The Doctor was nodding.

‘That’s what I thought,’ he agreed. ‘Have you tried asking your friend?’

He indicated the last of the Mandelbrot Set whom Benny had introduced with good grace at an appropriate point in her story. The Doctor had greeted it with a ferocious smile. The head had matched with stone silence. Only now did it speak. It recognized that it had their attention – its hard arrogance was returning. It still grated in Benny’s ears.

‘True,’ it said. ‘To survive collapse, Cathedral chews into the world, tasting and taking what it finds. This house was close. From this Cathedral takes new structure until the old is restored. This TARDIS – being outside of space and time – was inedible. Now to the Cruakh carry us, so that…’

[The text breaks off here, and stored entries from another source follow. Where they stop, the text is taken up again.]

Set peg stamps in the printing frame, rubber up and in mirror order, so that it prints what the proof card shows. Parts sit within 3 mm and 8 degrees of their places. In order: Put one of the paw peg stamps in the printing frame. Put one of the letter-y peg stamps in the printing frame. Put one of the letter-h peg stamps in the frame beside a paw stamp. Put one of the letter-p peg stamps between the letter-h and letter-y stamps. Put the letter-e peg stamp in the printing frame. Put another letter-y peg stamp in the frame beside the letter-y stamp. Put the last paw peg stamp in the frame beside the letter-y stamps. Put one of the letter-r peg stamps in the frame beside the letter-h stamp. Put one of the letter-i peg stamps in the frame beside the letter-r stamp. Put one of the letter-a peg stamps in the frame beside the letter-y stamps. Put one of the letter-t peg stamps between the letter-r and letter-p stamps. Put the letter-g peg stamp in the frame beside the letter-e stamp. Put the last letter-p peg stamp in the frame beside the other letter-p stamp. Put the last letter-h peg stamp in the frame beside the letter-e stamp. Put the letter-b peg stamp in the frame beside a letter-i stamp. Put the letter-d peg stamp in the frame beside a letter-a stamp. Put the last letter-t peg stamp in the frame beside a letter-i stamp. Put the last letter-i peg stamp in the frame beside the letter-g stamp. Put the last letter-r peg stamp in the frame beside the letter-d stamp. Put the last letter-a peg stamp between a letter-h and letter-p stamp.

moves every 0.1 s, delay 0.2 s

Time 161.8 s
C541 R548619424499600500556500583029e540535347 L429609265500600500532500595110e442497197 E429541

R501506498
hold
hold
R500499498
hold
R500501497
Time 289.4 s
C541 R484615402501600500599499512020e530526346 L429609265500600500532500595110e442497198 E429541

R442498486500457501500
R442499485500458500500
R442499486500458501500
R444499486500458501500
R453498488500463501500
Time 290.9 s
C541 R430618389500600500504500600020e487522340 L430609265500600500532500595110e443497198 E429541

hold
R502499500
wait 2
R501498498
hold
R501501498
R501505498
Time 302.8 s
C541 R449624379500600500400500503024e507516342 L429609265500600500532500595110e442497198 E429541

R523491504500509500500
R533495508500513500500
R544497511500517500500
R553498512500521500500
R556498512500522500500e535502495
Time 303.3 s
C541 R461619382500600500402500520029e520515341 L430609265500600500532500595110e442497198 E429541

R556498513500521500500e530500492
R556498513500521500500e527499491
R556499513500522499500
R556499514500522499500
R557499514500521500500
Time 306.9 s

‘Belt up, there’s a good head,’ Benny suggested. She turned back to the Doctor and found him grinning.

‘Have I said something funny?’

‘Yes,’ the Doctor responded innocently. ‘You said the city and the tetrahedron are one and the same. But I took the tetrahedron with me. I took it into the TARDIS where it couldn’t be eaten.’ He made a baffling smile.

Benny blinked. There was something meaningful here but it eluded her.

‘Do you know what I’ve done?’ the Doctor asked. Benny plumped for honesty and shook her head.

‘I’ve created a paradox.’

He pulled his arm out of his jacket. Sat on his palm, sizzling with a new, yellow light, was the tetrahedron.